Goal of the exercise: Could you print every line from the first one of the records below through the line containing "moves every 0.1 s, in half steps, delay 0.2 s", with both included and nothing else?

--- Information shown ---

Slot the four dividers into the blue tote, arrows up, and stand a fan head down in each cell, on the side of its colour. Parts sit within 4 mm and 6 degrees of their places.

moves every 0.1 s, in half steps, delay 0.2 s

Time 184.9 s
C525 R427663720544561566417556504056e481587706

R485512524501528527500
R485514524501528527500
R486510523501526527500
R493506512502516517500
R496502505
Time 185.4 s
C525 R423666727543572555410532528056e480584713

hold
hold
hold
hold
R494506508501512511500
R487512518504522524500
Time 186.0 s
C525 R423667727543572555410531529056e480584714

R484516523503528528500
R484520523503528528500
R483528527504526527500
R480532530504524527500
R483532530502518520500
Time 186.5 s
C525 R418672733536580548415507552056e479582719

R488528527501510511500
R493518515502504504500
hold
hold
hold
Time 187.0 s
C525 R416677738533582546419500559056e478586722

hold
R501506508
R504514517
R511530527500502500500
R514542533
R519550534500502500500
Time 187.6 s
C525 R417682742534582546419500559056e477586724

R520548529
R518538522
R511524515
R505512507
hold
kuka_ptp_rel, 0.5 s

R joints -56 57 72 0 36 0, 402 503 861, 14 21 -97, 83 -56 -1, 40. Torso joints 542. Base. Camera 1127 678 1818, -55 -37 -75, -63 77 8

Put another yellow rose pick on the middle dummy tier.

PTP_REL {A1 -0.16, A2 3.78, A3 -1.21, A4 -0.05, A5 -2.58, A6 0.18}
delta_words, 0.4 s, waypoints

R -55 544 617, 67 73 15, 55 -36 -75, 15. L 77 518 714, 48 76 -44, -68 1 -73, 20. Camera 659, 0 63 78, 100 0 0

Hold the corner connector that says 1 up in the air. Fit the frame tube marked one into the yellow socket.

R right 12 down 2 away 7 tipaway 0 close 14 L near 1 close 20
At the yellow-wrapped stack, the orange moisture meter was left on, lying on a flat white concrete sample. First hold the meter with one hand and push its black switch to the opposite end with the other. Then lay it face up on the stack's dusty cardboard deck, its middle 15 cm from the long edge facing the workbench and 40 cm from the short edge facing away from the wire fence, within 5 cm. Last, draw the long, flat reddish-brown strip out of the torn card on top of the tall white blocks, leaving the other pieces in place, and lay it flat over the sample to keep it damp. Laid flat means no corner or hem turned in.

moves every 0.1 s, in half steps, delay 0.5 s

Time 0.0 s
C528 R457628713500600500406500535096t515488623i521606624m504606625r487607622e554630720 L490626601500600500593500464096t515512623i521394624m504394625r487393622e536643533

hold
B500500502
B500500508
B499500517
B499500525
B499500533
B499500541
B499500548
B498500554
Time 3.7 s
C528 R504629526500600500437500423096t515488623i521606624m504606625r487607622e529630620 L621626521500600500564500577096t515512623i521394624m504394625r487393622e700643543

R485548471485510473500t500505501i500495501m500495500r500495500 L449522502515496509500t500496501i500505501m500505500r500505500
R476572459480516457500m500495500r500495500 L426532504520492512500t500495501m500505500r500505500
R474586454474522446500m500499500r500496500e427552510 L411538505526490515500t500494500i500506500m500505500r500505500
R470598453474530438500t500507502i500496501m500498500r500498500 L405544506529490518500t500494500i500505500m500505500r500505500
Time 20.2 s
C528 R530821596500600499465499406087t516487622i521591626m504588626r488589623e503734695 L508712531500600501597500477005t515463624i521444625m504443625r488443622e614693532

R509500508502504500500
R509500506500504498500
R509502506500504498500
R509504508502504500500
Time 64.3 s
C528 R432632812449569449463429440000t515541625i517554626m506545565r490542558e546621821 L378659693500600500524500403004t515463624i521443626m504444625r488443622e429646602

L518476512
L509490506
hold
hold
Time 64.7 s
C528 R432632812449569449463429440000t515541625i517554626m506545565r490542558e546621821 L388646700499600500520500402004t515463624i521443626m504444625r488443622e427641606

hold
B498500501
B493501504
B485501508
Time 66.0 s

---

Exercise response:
Slot the four dividers into the blue tote, arrows up, and stand a fan head down in each cell, on the side of its colour. Parts sit within 4 mm and 6 degrees of their places.

moves every 0.1 s, in half steps, delay 0.2 s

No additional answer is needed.